4. No Pay Leave should be the last resort
The call for an immediate government intervention to prevent the occurrence of
any mass workers’ retrenchment exercise especially among the business entities
that are affected severely due this global outbreak cannot be taken lightly. Ever
since the MCO is implemented, the employers throughout the country representing
various group of business entities/sectors have publically expressed their
predicament and stated that they will have to resort for partial or a full shutdown of
the business operation if the situation persists for period longer than the expected.

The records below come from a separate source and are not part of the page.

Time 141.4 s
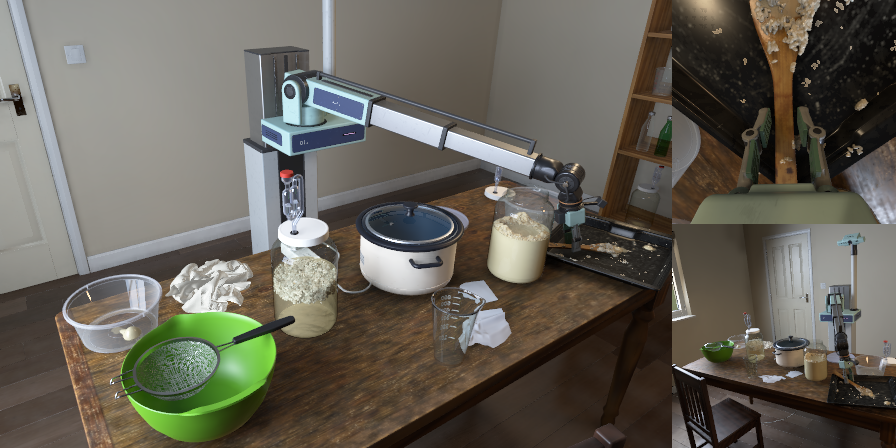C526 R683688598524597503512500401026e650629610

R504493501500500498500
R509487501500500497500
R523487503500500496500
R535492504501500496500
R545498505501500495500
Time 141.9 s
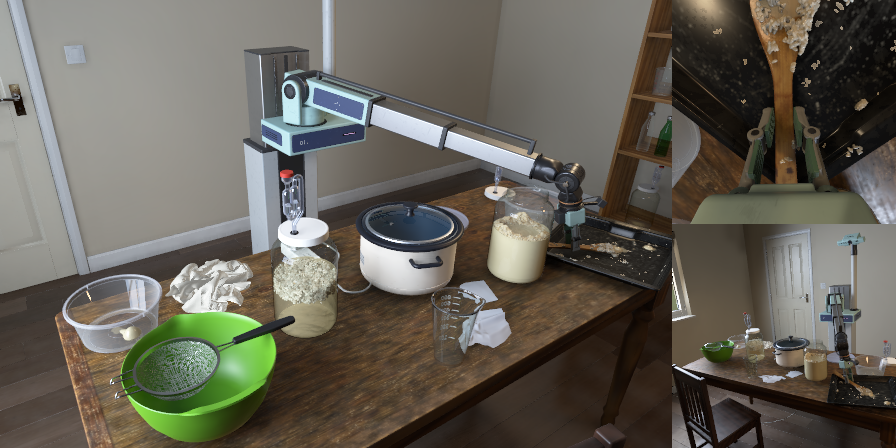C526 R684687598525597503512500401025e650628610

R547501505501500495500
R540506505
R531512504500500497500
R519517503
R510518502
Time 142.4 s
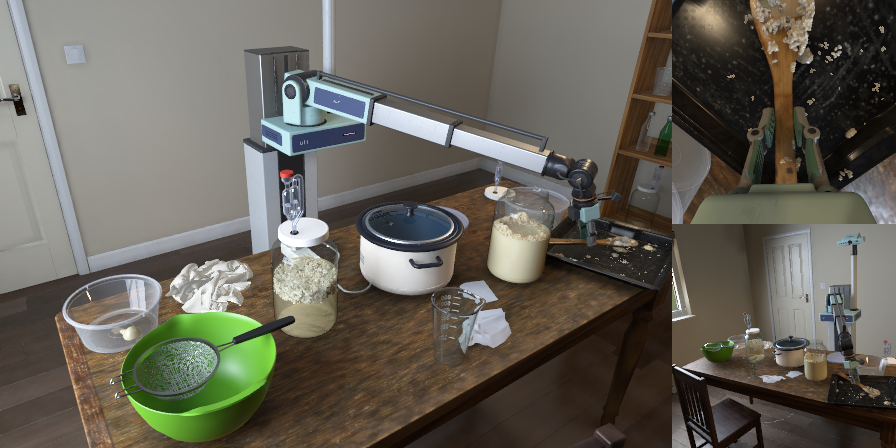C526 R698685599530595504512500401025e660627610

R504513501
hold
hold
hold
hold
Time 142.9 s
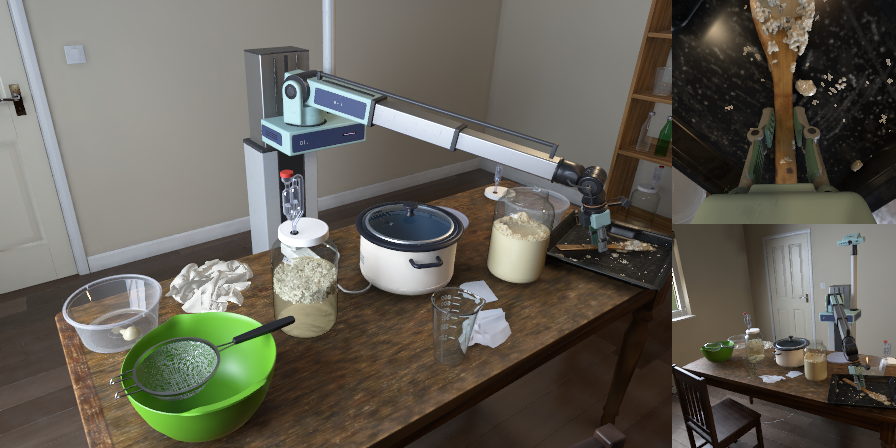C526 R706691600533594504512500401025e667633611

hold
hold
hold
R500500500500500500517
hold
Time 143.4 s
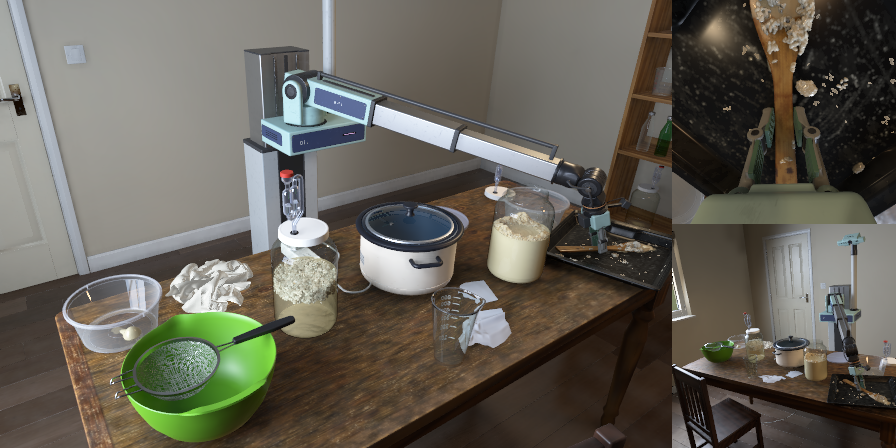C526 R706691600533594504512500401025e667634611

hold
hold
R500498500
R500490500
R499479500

This being the situation, an immediate intervention by the government of Malaysia
through a collective effort with the other relevant agencies such as MTUC and MEF
becomes inevitable. The government must immediately step up and draw proper
guideline or framework that is not only provides protection to the employees
retrenched from the employment but also several recommendations on the
alternatives cost saving measures that can be taken by the Employers as opposed
to worker’s retrenchment exercise.
The government intervention during this critical period is also important to ensure
that the retrenchment process is being carried out fairly and reasonably by the
employer. The MTCU also through several press statement has been continuously
urging the government to immediately assist them by introducing Emergency
Regulation that to prevent any scenario of mass worker’s retrenchment practise by
the Employer. A quick move by the government to come up with the proper
guideline and recommendation same or similar to the one introduced by the
Singapore government will surely assist the employers to manage excess work
force and practise a fair and reasonable retrenchment exercise.